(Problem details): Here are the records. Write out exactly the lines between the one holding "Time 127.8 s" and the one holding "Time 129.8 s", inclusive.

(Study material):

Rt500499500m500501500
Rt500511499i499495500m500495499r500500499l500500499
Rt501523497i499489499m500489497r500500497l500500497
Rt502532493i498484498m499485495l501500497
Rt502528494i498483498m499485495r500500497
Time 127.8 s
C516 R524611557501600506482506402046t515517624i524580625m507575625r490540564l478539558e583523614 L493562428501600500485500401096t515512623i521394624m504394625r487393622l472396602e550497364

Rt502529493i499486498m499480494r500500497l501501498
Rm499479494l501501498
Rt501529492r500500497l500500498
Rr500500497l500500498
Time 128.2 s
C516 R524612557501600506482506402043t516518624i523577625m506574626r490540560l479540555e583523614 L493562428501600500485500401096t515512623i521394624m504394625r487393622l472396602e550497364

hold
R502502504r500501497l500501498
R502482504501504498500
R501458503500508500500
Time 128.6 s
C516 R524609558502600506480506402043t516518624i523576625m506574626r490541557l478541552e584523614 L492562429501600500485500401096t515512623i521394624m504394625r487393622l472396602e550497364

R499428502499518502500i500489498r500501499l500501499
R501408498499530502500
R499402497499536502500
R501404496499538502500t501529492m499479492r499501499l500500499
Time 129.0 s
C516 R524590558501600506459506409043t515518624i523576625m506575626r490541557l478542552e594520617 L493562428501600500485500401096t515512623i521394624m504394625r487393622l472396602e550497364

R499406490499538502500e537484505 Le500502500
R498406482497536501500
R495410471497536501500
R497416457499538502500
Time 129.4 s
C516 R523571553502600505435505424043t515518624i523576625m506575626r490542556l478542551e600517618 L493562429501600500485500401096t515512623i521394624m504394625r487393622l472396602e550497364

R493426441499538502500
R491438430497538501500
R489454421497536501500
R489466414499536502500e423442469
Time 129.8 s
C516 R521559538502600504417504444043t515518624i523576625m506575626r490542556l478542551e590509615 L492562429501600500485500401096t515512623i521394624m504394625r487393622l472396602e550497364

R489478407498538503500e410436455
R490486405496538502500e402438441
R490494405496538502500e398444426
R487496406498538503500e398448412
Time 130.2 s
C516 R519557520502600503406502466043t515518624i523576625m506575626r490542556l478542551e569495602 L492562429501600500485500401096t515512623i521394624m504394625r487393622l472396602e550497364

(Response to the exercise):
Time 127.8 s
C516 R524611557501600506482506402046t515517624i524580625m507575625r490540564l478539558e583523614 L493562428501600500485500401096t515512623i521394624m504394625r487393622l472396602e550497364

Rt502529493i499486498m499480494r500500497l501501498
Rm499479494l501501498
Rt501529492r500500497l500500498
Rr500500497l500500498
Time 128.2 s
C516 R524612557501600506482506402043t516518624i523577625m506574626r490540560l479540555e583523614 L493562428501600500485500401096t515512623i521394624m504394625r487393622l472396602e550497364

hold
R502502504r500501497l500501498
R502482504501504498500
R501458503500508500500
Time 128.6 s
C516 R524609558502600506480506402043t516518624i523576625m506574626r490541557l478541552e584523614 L492562429501600500485500401096t515512623i521394624m504394625r487393622l472396602e550497364

R499428502499518502500i500489498r500501499l500501499
R501408498499530502500
R499402497499536502500
R501404496499538502500t501529492m499479492r499501499l500500499
Time 129.0 s
C516 R524590558501600506459506409043t515518624i523576625m506575626r490541557l478542552e594520617 L493562428501600500485500401096t515512623i521394624m504394625r487393622l472396602e550497364

R499406490499538502500e537484505 Le500502500
R498406482497536501500
R495410471497536501500
R497416457499538502500
Time 129.4 s
C516 R523571553502600505435505424043t515518624i523576625m506575626r490542556l478542551e600517618 L493562429501600500485500401096t515512623i521394624m504394625r487393622l472396602e550497364

R493426441499538502500
R491438430497538501500
R489454421497536501500
R489466414499536502500e423442469
Time 129.8 s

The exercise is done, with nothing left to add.